Thread: Port 1434 Activity gone up, up up.....

There has been a steady rise in port 1433 activity over the last week here which is confirmed by ISC, (www.isc.sans.org).

Yesterday at 12:20 EDT Snort began alerting on MS-SQL version overflow attempts and MS-SQL Worm propogation attempts on port 1434. My external sensor has logged some 300 attempts since that time. Anyone else seeing this?

Interestingly enough, with all the 1433 scans I have received in the last week the 1434 attempts are untargetted, (random scans at IP's that don't exist). Since both ports are blocked on my network it implies that the 1433 scan was actually unrelated to the 1434 attempts.

Any thoughts/information?

Yeah, clearly it's an old exploit... I haven't seen Snort pop up an MS-SQL alert in about a year.

It just strikes me that the uptick in 1433 scans is unrelated to the 1434 and am sorta wondering what the motivation for the two coinciding might be.... eg: did the uptick remind some skiddie that there are probably unpatched/misconfigured MS-SQL servers out there for them to play with?

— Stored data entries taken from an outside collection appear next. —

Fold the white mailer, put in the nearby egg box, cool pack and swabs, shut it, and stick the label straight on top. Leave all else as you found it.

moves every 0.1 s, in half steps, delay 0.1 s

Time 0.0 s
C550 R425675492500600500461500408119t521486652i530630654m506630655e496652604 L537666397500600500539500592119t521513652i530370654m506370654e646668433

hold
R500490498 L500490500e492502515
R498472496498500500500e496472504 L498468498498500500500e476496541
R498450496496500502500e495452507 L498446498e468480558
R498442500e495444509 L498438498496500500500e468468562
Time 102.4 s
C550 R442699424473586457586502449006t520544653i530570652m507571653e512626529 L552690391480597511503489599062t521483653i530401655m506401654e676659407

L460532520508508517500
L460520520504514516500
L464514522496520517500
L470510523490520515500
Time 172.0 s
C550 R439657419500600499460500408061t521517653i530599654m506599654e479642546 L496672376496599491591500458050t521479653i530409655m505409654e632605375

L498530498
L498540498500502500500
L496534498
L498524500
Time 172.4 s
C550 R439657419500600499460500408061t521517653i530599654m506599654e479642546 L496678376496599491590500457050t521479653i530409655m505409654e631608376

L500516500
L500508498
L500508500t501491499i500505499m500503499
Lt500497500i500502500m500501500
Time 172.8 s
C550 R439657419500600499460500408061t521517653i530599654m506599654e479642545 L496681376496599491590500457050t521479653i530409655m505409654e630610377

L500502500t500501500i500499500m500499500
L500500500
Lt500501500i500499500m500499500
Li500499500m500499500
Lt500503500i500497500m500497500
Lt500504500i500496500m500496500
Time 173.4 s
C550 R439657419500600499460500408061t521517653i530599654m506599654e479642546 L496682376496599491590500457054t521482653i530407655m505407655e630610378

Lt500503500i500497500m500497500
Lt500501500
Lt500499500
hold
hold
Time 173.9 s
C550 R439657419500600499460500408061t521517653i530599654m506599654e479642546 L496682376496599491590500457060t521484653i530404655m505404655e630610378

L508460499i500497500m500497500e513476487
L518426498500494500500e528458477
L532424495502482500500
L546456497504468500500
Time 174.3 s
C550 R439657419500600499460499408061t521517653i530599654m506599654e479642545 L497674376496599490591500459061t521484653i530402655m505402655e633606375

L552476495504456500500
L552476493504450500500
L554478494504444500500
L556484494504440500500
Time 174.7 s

I've seen 537 attempts from 144 unique sources this week. Typically I associate this with a bunch of clowns who dig up an automated tool from a site that is 2 years old and then tell all their buddies that they've found a new hack. Stupidity spreads quicker than disease...

Stupidity spreads quicker than disease...

Ain't that the truth.... Thanks for the giggle.....

Well.... The consistency of the traffic and the large variation of the IP addresses really implies there are a lot of still unpatched systems sitting out there......

I get a very, VERY large number of these alerts from one of my clients.

June IDS statistics (for 1 of 8 locations, globally):
MS - SQL version overflow attempts: 4879 from 1109 unique IPs
MS - SQL Worm propagation attempts: 5719 from 1279 unique IPs
All seem to be to 1434/tcp.

So yeah, unpatched hosts and dingus dipshit wannabes out there trying out the "newest" exploits.